The Nanyuki line is already functioning from Nairobi to Mitubiri in Murang’a County. Between Nairobi and Ruiru, the line is already part of the public transport system of the Nairobi metropolitan.
There is no reason why this should not extend to Sagana. In the modernisation of this segment, the Kenya Railway has provided modern stations, and get this, markets and parking lots alongside the stations. The effect is dramatic stimulation of commercial activity, with the stations becoming centres of such activity.
We expect to see the same in Sagana, Karatina, Chaka, Narumoru and Nanyuki. Take the cases of Chaka, as well as Karatina where commercial activities are evident all along, nay I should say on the railway line. This is what gave rise to the conversation about relocating traders in both towns. Obviously part of the rehabilitation of this line includes providing the necessary working spaces for traders. A new station is expected at Chaka.

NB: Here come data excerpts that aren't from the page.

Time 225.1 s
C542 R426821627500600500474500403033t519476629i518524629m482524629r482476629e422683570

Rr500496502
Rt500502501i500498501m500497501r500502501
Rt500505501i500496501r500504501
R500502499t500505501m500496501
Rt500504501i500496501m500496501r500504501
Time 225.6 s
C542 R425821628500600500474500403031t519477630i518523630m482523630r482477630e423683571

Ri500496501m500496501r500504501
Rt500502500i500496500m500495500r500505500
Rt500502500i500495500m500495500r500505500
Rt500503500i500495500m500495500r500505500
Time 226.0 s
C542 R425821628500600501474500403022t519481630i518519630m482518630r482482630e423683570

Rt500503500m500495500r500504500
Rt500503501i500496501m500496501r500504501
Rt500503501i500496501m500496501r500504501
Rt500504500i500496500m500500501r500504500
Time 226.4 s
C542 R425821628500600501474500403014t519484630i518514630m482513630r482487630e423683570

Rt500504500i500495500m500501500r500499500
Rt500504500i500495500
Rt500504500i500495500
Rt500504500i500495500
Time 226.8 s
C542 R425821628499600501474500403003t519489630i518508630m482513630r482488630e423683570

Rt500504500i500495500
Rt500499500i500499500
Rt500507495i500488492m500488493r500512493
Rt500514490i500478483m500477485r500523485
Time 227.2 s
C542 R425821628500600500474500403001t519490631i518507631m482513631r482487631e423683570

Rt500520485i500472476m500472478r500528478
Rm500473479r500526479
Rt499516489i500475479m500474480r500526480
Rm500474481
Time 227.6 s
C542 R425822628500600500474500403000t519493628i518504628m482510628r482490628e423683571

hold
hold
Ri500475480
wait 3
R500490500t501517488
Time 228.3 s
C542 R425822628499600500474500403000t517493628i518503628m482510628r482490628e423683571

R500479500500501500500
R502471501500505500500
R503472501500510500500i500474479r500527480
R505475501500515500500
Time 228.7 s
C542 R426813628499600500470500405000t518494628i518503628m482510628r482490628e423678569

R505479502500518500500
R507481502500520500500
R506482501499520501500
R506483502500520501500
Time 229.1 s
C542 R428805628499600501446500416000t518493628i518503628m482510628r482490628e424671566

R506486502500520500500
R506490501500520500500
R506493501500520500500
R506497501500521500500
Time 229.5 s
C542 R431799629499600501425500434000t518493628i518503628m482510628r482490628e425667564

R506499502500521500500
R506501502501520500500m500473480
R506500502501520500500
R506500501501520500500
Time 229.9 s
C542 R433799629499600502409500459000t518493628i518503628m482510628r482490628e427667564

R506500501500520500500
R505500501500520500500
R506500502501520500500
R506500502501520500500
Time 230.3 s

So revival of the Nanyuki railway line makes perfect economic sense. The recent 11 DMU(Diesel multiple units) trains from Spain is another landmark project that aims to rid Nairobi its traumatising traffic jams. The last time such an idea was conceived, Kenya lost hundreds of millions under the watch of the former minister for finance Musalia Mudavadi.
The accomplished railway revamping goals achieved in only seven years by President Kenyatta, manifest what a focused and resilient force he is.